Moments before George is about to carry out his plan, a heavenly force — Clarence, a low-level guardian angel trying to earn his wings — intervenes. Clarence’s efforts, and those of Mary, save the day. George learns that his importance to his family and community is immeasurable, and that his many friends truly love him. Anyone whose heart is not encased in granite will find themselves tearing up at It’s A Wonderful Life’s happy ending, an ending that implies that never again will George allow despair to conquer him. George will be okay.

But will Terry, a main character in A Thousand And One, be okay? That’s a worrisome unknown in the powerhouse drama written and directed by A.V. Rockwell.

We first meet Terry (played by three actors, one for each time period the movie covers) in the mid-1990s. He’s six years old at that time, a foster-care child lonely for his absent mother Inez. Portrayed with swagger by Teyana Taylor, Inez is armed with eyes that don’t miss a thing.  She is barely into her twenties and always has lived on society’s edges. Inez re-enters Terry’s life after being released from prison, soon taking him, illegally, from his foster parents. For the next eleven years she tries as best she can to raise him. Ultimately, however, circumstances catch up with them big-time.

A Thousand And One pulls no punches. Set mostly in New York City’s Harlem section, it often is as gritty as a sandstorm. I’ve given away much of the ending of It’s A Wonderful Life. I won’t do the same with A Thousand And One, whose concluding scenes I didn’t see coming. Those scenes left me concerned, not for street-savvy Inez’s prospects, but for those of shy and gentle Terry. For the most part, I’ve led a stable and comfortable life. A Thousand And One has me counting my lucky stars.

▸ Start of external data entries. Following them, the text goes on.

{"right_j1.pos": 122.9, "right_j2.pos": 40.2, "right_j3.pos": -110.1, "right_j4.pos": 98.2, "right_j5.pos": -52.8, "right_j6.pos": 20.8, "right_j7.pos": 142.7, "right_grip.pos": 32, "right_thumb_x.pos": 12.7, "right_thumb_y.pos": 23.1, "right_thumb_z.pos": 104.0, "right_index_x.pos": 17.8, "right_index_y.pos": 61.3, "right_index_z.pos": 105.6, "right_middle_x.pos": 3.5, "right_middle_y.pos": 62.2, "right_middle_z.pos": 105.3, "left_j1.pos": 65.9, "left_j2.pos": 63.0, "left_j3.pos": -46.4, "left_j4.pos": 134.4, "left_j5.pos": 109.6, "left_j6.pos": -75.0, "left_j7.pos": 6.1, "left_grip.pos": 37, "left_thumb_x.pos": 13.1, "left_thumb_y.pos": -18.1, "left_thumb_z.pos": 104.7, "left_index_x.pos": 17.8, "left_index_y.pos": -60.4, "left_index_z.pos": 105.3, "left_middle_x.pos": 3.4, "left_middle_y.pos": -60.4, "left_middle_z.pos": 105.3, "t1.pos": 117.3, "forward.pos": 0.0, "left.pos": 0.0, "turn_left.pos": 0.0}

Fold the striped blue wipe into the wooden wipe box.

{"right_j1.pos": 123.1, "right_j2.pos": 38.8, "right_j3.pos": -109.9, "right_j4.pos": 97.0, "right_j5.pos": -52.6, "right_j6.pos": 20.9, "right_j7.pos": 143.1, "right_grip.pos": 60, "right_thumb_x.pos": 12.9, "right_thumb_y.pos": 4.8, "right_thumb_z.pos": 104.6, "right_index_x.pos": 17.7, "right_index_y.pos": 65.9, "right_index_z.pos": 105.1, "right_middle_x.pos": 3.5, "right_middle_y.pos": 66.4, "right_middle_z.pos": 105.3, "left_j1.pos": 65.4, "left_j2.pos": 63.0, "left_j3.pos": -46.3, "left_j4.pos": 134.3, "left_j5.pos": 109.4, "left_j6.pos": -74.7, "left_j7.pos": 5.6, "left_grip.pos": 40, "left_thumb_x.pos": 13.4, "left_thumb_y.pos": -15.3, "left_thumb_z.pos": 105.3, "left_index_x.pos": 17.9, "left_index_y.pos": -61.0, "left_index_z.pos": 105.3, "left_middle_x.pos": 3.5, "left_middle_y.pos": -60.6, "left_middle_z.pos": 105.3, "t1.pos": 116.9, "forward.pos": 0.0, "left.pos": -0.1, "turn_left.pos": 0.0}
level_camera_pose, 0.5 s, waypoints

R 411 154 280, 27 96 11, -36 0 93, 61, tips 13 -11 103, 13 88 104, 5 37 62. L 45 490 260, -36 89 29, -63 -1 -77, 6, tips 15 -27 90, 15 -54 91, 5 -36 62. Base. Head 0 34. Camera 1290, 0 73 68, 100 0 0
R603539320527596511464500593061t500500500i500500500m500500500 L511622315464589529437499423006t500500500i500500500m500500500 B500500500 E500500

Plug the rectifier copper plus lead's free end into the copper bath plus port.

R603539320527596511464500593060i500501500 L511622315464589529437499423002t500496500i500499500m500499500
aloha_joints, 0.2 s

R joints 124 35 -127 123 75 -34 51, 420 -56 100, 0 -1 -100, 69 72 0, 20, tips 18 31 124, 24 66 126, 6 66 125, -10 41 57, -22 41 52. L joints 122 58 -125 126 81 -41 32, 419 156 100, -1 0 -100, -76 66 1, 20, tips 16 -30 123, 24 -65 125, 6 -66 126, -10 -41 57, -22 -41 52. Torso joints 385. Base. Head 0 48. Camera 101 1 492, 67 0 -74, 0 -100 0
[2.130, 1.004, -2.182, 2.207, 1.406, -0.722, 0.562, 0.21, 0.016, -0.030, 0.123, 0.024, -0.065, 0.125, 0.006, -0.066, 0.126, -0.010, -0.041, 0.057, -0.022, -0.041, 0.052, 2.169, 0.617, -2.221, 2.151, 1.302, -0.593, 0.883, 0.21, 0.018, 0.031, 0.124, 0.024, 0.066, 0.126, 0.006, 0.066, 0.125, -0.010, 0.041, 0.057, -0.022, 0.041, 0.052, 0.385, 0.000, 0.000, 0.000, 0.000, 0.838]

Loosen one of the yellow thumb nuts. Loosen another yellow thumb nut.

What a world we live in. So much poverty and inequality. So much violence and emotional trauma. So much intolerance, indifference and deception. That’s the way things always have been. And, I believe, always will be. There also is beauty in our world, of course. And love and joy and kindness. It can’t be denied, though, that life is a very rocky road for multitudes of people. Too many Terrys, and other unfortunates, are out there. If only it were otherwise.